The real challenge is longer-term forecasts?

Yes, the opportunity for progress is out there on the fringe of the predictability. As a benchmark, we are always looking at the point in time where our accuracy reaches 70 percent. In 1989, that number was around 5.8 days. Today, 18 years later, we are at a little over 7.5 days. Our 7.5 day forecast today is as good as our 5.8 day forecast back in 1989. The biggest factor is increased compute power: the more you have, the better your models. So we are governed by Moore’s Law. The number and speed of the CPUs, as well as the speed of the connections between them, are the limiting factor in our ability to produce more skillful systems.

So your software engineers can only be so clever in optimizing code.

There’s only so much blood you can get out of a stone―and in the end, this is all about computing speed.
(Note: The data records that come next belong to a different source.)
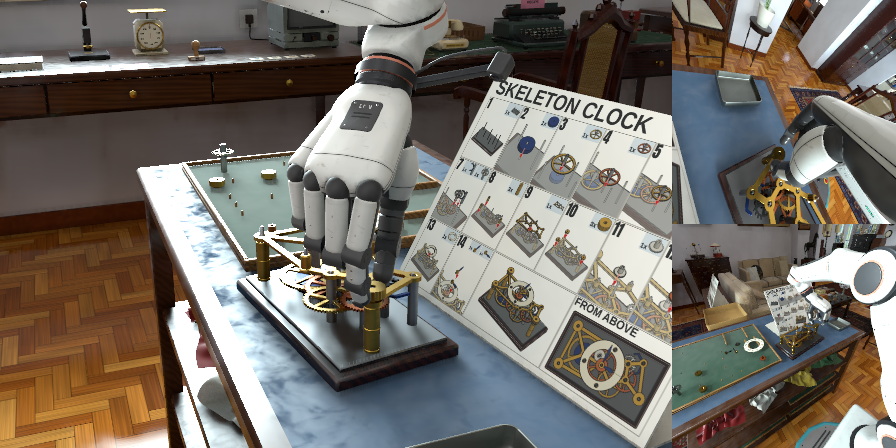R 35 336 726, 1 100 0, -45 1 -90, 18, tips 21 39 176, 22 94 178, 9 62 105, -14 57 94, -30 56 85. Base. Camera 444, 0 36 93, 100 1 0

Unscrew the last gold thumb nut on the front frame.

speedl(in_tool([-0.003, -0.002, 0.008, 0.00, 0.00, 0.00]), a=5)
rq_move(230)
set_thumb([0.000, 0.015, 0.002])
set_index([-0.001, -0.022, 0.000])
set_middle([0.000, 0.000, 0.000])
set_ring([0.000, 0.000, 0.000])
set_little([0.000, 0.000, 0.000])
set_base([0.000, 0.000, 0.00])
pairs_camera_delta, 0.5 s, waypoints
We must have high reliability. We must generate our models on time. We are on a relatively fixed operating budget. With those constraints in mind, imagine you now want to double the resolution―moving from, say, a 60 to a 30 kilometer grid. That requires almost 10 times the computing power. So we are really dependent on hardware advances.

When you entered the field, were numeric models as important as they are now―versus traditional methods of forecasting?
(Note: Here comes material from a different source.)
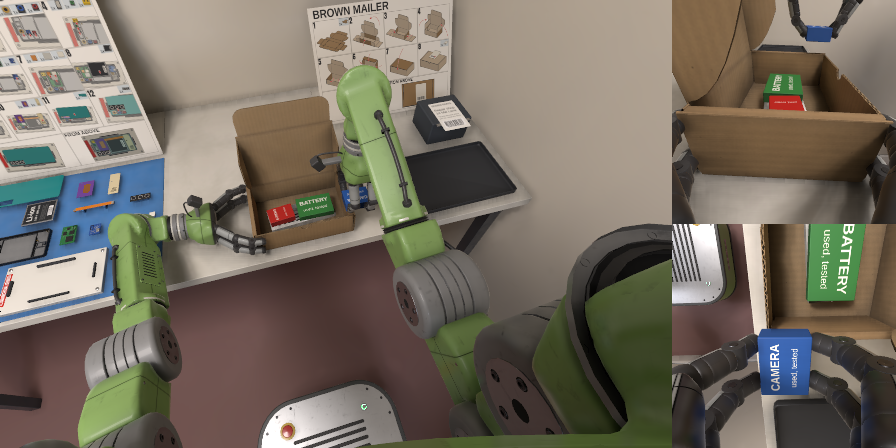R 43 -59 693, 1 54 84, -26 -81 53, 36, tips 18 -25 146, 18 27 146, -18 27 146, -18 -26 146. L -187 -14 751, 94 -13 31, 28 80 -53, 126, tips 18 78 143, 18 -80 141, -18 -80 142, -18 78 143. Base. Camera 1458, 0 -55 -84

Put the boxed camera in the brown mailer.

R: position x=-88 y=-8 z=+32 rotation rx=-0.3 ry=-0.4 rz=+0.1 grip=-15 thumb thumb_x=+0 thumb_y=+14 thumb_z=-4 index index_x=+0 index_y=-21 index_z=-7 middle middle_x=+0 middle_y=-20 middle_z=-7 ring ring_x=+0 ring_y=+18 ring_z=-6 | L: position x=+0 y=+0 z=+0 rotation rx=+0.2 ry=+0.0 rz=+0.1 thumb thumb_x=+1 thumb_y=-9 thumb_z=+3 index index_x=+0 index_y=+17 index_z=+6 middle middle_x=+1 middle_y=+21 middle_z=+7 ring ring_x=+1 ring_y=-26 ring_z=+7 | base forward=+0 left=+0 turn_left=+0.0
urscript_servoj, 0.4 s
By the time I started, the necessity for running models on computers was pretty much determined. But 20 years earlier, people said that computer models will never do as well as a forecaster. Well now we do very well indeed, and the role of forecaster has changed. Forecasters add value on top of our models by having the experience of knowing under what circumstances different models do the best.

As an institution, the Center has also taken that approach by using a technique called ensemble forecasting. We do multiple runs, each with slightly different initial conditions and, perhaps, different models. The approach makes sense given the chaotic dynamics of the atmosphere and because we are uncertain about a lot of the aspects of the prediction. We’re uncertain about the models because they are not 100 percent correct. We’re uncertain about defining the initial conditions because we can’t always observe them. And the atmosphere itself is chaotic, meaning that two solutions that start off almost the same will tend to grow apart.

Do researchers in the U.S., Europe and Asia look at each others’ code?

One of the very interesting facts about this business is that while we all have about the same skill in terms of forecast accuracy, almost none of the code is portable to each other’s forecast system without a lot of work. We have all spent years learning from the same research, but with independent ways of implementing that knowledge in actual code. In our case, we have more than 40 years of development history and millions of lines of code. So it’s not like we can very easily do a forklift upgrade of our code from another weather center.

I’m still surprised when a prediction of a California storm seven days out proves correct. I don’t think you guys don’t get enough credit.

We’ve come such a long, long way since the days when I sailed on Long Island Sound in the mid-60s. Today, I listen to the forecasts broadcast on NOAA [National Oceanic and Atmospheric Administration] radio, and they are right on, day after day. You go out more than four or five days, and you still get scenarios of what might happen with the weather, and a lot of those scenarios come to pass. Considering the importance of the weather in so many things, it’s a remarkable contribution.